午前中の授業と昼休憩が終わる。いつもならこんなに長く感じない授業も夏休み明と言うこともありかなり眠く集中力が続かない。慣れとは恐ろしいもので今までだったら毎日出来ていた事なのに一月それをしなくなるだけでこうも苦痛に感じてしまうとは本当に慣れは恐ろしい。そんな俺の事はともかく今日の午後の授業は修学旅行のためのグループ決めだ。俺の通う青秀高校は二年になると修学旅行で北海道、奈良・京都、広島、福岡・長崎、そして沖縄のどれか好きなところに行くことができる。これはクラス内の多数決で決められるため他のクラスとは別々の場所に行くことになることが多い。ちなみに俺たちのクラスはすでに奈良・京都に決まっている。奈良・京都といえば中学生の頃に修学でいったことがあるものが大半だったが、「旅行といえば奈良と京都だろ」という者やどこでもいいと思う者が奈良・京都に票を入れたため、北海道や沖縄には表が分散して入ってしまった結果このようになってしまった。俺はどちらかといえばどこでもいい派だったため奈良・京都に決まったことに対しては特に何も言うことはない。こうして決まった行き先で自由に行動できる時間がある。その時間では決まったグループで回らなければならないというルールがあるため今回はそのグループ決めをする時間らしい。グループは自分たちで好きに決めていいらしく皆んなが各々の仲良しグループを作り出す。俺には仲のいい友達というのはあまりいないためこういった「好きな人とペアを組んで」的なノリはあまり好きではない。内心先生が勝手に振り分けてくれれば楽なのになんて思っているほどだ。俺はみんながわいわい楽しそうにする中一人席に座ったまま窓の外を眺める。今日転校して来たばかりの柏木さんですらすでにグループを作っているというのに俺はなんて情けないんだ。そんな黄昏ていた俺の肩を叩く奴がいた。

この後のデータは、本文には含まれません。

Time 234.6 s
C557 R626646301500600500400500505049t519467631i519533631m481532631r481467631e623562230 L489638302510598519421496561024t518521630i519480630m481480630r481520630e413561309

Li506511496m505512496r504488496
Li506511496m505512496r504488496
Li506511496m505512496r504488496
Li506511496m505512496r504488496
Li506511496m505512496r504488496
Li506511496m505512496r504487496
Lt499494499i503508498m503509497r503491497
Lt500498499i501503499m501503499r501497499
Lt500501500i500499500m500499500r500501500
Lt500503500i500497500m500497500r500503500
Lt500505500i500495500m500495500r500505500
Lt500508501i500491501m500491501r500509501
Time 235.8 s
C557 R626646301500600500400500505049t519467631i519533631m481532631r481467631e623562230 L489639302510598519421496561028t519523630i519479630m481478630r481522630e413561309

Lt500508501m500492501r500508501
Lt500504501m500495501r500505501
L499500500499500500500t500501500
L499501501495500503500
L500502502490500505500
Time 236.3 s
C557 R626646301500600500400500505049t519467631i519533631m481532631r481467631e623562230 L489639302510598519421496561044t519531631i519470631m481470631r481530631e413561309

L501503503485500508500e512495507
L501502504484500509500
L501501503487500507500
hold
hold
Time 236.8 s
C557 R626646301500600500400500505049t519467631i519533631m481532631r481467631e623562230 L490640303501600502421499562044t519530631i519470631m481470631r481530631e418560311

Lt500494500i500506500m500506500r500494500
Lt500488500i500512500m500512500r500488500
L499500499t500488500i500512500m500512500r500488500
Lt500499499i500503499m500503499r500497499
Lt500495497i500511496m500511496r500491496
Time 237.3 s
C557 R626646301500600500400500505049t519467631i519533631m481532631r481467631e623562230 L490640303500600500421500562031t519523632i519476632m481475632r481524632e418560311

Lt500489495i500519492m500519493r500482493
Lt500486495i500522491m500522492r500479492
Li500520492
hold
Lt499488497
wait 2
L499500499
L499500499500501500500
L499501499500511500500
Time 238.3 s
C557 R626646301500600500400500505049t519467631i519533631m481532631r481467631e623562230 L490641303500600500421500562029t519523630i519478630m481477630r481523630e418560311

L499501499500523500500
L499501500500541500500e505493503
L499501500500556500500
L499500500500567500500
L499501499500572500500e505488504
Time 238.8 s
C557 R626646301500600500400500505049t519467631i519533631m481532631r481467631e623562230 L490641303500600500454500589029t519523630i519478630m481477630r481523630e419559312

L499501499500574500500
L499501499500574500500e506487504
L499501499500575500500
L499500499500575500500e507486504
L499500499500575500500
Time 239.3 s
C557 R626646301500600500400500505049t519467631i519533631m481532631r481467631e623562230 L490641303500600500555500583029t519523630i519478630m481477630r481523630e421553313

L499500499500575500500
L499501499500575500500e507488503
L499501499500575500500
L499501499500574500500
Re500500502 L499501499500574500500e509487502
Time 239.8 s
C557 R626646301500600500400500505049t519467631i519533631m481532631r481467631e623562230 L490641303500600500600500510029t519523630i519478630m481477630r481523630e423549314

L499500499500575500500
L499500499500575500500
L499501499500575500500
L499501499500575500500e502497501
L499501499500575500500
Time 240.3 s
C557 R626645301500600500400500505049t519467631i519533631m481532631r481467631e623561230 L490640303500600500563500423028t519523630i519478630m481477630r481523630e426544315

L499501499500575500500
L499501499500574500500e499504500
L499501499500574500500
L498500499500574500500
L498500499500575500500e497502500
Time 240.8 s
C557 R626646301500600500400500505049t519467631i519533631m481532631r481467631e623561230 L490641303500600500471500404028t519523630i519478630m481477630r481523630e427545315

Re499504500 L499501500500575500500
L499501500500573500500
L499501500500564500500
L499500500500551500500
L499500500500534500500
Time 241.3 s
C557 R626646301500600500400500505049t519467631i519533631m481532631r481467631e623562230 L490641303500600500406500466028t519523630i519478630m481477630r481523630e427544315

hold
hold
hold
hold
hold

「なに物思いにふけってるんだよ。早く他のメンバー決めようぜ」


そうやってさも俺と組むのが当たり前かのように側まで近寄ってくるのは亮だった。亮はいつくかのグループから誘われているのにも関わらず俺のことを選んでくれた。やっぱりなんやかんや言っても亮は俺の親友だ。


「あと残りのはどうするか」


亮は頭の後ろをかきながらそうぼやく。グループは四から六人で作る必要があるためどうしてもあと二人足りない。かといって俺がいるとほとんどの人は組みたがらないため途方に暮れていた。そんな時俺たちに声をかける人がいた。